The duty of good faith owed to one another by insurers and insured parties is a fundamental feature of the insurance relationship.  The duty has long existed at common law and is now also an implied term in every contract of general insurance thanks to the operation of section 13 of the Insurance Contracts Act 1984 (Cth).  An insurer’s duties of good faith arise most commonly in the claims context.  However, it is not always clear what amounts to good faith and what precisely insurers are required to do in order to comply with the duty.  The recent case of Ziogos v FSS Trustee Corporation as Trustee of the First State Superannuation Scheme [2015] NSWSC 1385, provides some comment about what the duty requires of an insurer when considering a claim. 

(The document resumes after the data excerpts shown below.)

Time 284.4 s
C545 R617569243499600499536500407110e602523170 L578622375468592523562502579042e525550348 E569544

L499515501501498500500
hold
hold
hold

The case concerned a policy which was intended to provide cover in respect of total and permanent disablement.  The insured, Ms Ziogos, lodged a claim with MetLife (the insurer) claiming that she suffered from total and permanent disablement as a result of post-traumatic stress disorder, anxiety and depression consequent upon her work as a police officer in New South Wales.  In order to be entitled to a benefit under the policy, Ms Ziogos was required to provide proof to MetLife’s satisfaction that she had become totally and permanently disabled.

The insured provided evidence of her condition from a number of health professionals, including Dr Smith.  Dr Smith’s evidence was that the insured would never be able to be employed in any form of paid occupation due to her condition.  MetLife arranged for the insured to be examined by a number of health professionals.  One of those professionals concluded that the insured was totally and permanently disabled from returning to work in her normal occupation, but not for other occupations if she became engaged in ongoing psychotherapy. 

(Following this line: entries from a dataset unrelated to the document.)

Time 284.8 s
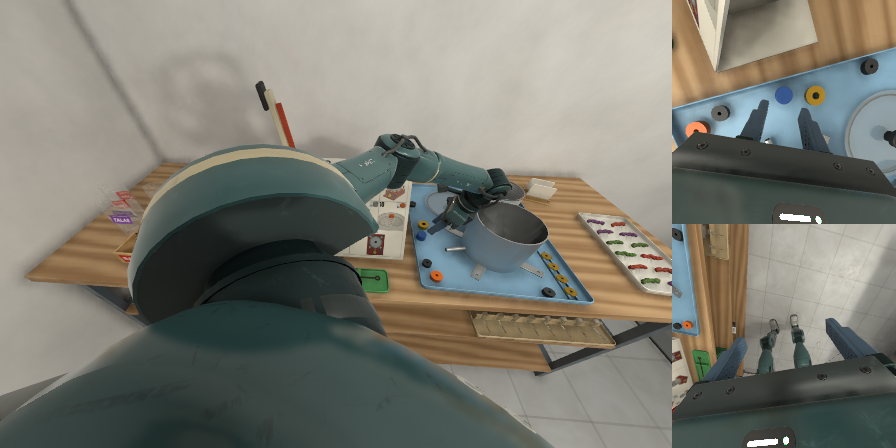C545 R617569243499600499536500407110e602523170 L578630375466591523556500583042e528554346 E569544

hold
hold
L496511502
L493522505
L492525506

Following its investigations, MetLife advised the insured that it held sufficient information to enable it to make a decision.  MetLife provided details of the information it had obtained and gave the insured an opportunity to provide further submissions and evidence relevant to the claim.  Following receipt of further information from the insured, MetLife advised the insured that the claim had been declined.  In declining the claim, MetLife explained that it had relied on the opinions of the health professionals it had retained, some surveillance of the insured and the insured’s relatively young age.

The insured commenced proceedings against MetLife.  At trial, she contended, inter alia, that MetLife breached its duty of utmost good faith by:

  • Unreasonably relying on the opinions of its own health professionals over the opinions of Dr Smith; and
  • Basing its decision on the erroneous belief that the insured was capable of working part-time.

In considering the insured’s allegations, Ball J of the New South Wales Supreme Court examined the scope of the duty of good faith owed by MetLife.  He made the following useful observations about that duty:

  • The duty of good faith does not impose obligations in the abstract.  Rather, it imposes an obligation on the insurer to exercise its rights and discharge its obligations under the policy with the utmost good faith.  In the context of this case, the duty required MetLife to act with the utmost good faith in determining whether the insured had provided proof to its satisfaction of her total and permanent disablement;
  • Where a right to indemnity depends on the formation of an opinion by the insurer, notwithstanding the duty of good faith, there is an implied contractual requirement that the opinion be reasonable.  However, the duty of utmost good faith is broader than the contractually implied term, in that it applies to all aspects of the claims handling process.  In those circumstances, the duty of good faith also required MetLife to:
    • Consider the insured’s claim within a reasonable time;
    • Give the insured a reasonable opportunity to put forward material in support of her claim;
    • Give the insured a reasonable opportunity to comment on material that MetLife had obtained that was adverse to the insured’s claim; and
    • Give reasons for its indemnity decision.
  • The duty of good faith is not simply to be equated to the implied contractual obligation to act reasonably.  Acting reasonably is not the same as acting in good faith.  However, if an insurer forms an opinion and acts reasonably in doing so, it is difficult to see how the insurer breached its duty of utmost good faith.   

The court found that MetLife had complied with the above aspects of its duty of good faith.  However, ultimately, the court held that MetLife was in breach of its contractual obligations to the insured because it could not reasonably have reached the conclusions it did on the evidence available to it.  In coming to this conclusion, the court did not specifically find that MetLife had breached its duty of good faith.

The court’s decision provides some practical guidance about what the duty of good faith requires of insurers in the claims context.  However, like the High Court in CGU Insurance Ltd v AMP Financial Planning Pty Ltd [2007] HCA 36, Ball J stops short of explaining how the standard required to meet a duty of good faith differs from the standard required to satisfy an ordinary contractual requirement to act reasonably.